Brown Firmly Securing Stable door with Banking Changes
22nd Feb 2009 14:49:27
The media has decided that actually, there are stories more important than the most unlikable person in the world having cancer, and a violent thug having his already lenient (4 months out of 18) prison sentence for brutally beating a 16 year old boy with a gold club relaxed further by Jack Straw himself.
Honestly, the media in this country make me sigh. At the date and time of writing this article, BBC News, the Daily Mail, the Times, the Telegraph, the Guardian AND the Independent ALL had stories of Jade Goody marrying Jack Tweedy, and all but the Guardian and the Independent had pictures accompanying the headlines. Perhaps the definition of "News" and "Mindless Celebrity Gossip" have been interchanged while I'm not listening. It might sound a little harsh, and I certainly don't want Jade Goody to have cancer, even though I find her unlikable. I'd just like to read about news.
Oh, whatever. Anyway, breaks were taken to report on some actual news, and that news is the whole stable door, horses/bolting thing. Brown is to ban 100% mortgages on properties. Finally. Younger readers won't know this, but if you ask parents and grandparents, they'll tell you they had to put a "deposit" down for a house. I know, a crazy idea, right? This is Brown's Britain, we just borrow the money!
You might think I'm being a bit overly sarcastic about this - after all, regardless of anyone's perceived failings of Brown, the market has to be stabilized, and responsible lending can only be a good thing. Whilst of course, it's true, it's a clear-as-the-light-of-day admission by Brown that irresponsible and unregulated lending was a major cause (and I would go further to say that it was the root cause) of the recession.
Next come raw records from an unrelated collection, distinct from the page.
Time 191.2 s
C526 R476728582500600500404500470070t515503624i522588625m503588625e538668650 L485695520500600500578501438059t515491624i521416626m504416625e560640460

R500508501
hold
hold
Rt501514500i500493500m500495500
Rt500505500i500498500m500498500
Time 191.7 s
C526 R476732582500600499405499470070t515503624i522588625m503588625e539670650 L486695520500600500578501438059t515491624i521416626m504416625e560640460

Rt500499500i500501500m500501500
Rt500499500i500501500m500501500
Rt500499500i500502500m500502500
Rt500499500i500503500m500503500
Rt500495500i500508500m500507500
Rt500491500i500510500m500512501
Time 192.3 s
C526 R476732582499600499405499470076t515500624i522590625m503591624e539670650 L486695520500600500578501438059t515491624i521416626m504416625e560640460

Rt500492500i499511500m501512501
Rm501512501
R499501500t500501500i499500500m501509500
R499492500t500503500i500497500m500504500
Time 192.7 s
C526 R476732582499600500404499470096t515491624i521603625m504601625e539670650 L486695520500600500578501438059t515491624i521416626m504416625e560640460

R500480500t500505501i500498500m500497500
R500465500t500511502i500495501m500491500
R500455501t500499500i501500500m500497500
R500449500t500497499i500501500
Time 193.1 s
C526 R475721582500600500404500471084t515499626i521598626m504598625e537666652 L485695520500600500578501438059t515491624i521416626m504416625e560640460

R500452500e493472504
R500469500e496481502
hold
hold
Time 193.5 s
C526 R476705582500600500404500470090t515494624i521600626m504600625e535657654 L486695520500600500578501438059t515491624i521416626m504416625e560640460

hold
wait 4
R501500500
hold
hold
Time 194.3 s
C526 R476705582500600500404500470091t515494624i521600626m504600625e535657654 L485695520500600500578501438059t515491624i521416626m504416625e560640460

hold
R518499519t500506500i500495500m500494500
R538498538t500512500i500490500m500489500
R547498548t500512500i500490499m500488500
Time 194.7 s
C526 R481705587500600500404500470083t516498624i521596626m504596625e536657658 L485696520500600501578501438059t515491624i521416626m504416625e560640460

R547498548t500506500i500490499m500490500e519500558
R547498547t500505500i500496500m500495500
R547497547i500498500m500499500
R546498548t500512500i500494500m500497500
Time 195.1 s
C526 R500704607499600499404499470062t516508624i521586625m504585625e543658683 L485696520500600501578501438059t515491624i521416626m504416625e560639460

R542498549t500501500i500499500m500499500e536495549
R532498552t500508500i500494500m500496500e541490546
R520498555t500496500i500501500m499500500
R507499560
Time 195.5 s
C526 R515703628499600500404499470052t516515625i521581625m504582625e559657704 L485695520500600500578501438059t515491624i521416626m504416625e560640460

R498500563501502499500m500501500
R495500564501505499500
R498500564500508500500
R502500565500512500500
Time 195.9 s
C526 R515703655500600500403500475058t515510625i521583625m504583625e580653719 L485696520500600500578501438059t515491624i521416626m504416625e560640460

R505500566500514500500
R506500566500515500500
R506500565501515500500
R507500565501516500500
But thank God the Government is borrowing sensibly. The government has been chipping away at the national debt, and has managed to reduce it to half it's previous figure. Oh no, sorry, they've increased it to 1.5 trillion quid. Now, I'm studying maths, so comprehending exactly what large numbers mean is quite easy for me, so here's what £1.5tr could buy you, if you had it floating round. (Oh, by the way, a trillion is a thousand billion, or £1,000,000,000,000, a one with twelve zeroes).
- About 10 million Lambourghini Sports Cars (at £150,000 a pop), OR
- 5 million Rolls-Royces (if comfort is more your thing), OR
- Employ 68million teachers for a year (at a yearly salary of £22K), OR
- 5 billion second-hand hatchbacks (at an average price of £3,000. The cars could then be stacked, one on top of the other, to reach about 450 million miles high, getting on for twice the distance from the earth to the moon), OR
- 150 trillion penny sweets (what? Someone had to say it).
Ignoring the silly analogies for the moment, and just making one sensible one, the debt works out (at 65million people in the UK) to more than £23,000 EACH. That's every man, woman and child, the young and the old. Every one of us will owe 23 grand. Don't take my word for it, either. It's not some Tory think-tank that's punched out the numbers, it's the ONS (Office of National Statistics) themselves.
- The Guardian
It's an astonishing legacy that Gordon Brown will leave with.